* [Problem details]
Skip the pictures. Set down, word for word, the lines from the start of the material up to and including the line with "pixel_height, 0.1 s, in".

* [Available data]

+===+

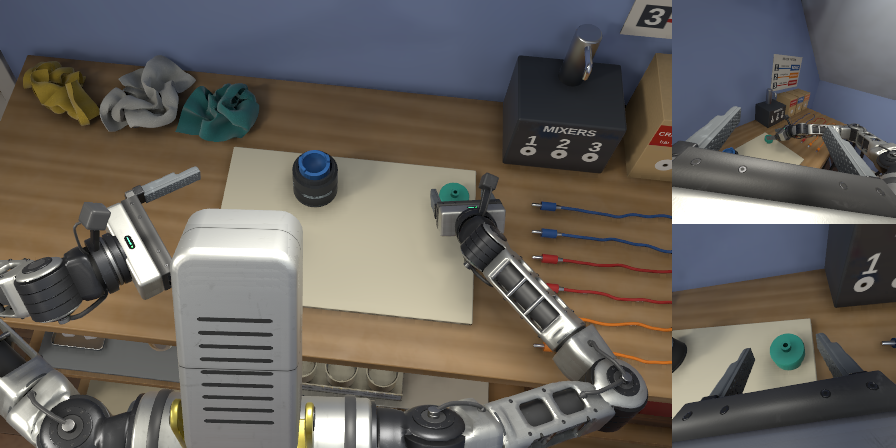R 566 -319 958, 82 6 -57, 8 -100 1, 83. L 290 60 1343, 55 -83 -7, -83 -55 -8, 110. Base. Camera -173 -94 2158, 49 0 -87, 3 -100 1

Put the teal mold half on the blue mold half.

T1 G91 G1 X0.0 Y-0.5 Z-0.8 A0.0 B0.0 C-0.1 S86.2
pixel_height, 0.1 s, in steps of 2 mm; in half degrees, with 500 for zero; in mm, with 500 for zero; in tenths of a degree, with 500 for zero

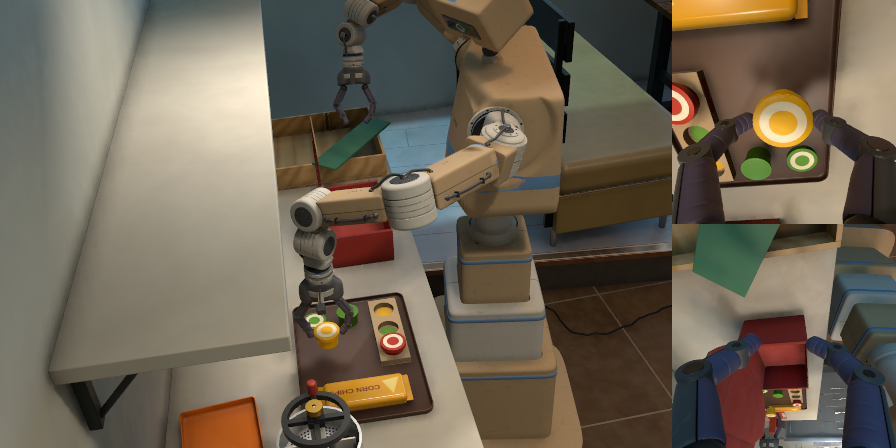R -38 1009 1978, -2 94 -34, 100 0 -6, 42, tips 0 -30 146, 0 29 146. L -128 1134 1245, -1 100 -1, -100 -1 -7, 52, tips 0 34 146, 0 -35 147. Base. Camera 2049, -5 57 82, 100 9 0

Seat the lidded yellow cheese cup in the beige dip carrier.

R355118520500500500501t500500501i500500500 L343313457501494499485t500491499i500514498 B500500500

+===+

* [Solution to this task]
R 566 -319 958, 82 6 -57, 8 -100 1, 83. L 290 60 1343, 55 -83 -7, -83 -55 -8, 110. Base. Camera -173 -94 2158, 49 0 -87, 3 -100 1

Put the teal mold half on the blue mold half.

T1 G91 G1 X0.0 Y-0.5 Z-0.8 A0.0 B0.0 C-0.1 S86.2
pixel_height, 0.1 s, in steps of 2 mm; in half degrees, with 500 for zero; in mm, with 500 for zero; in tenths of a degree, with 500 for zero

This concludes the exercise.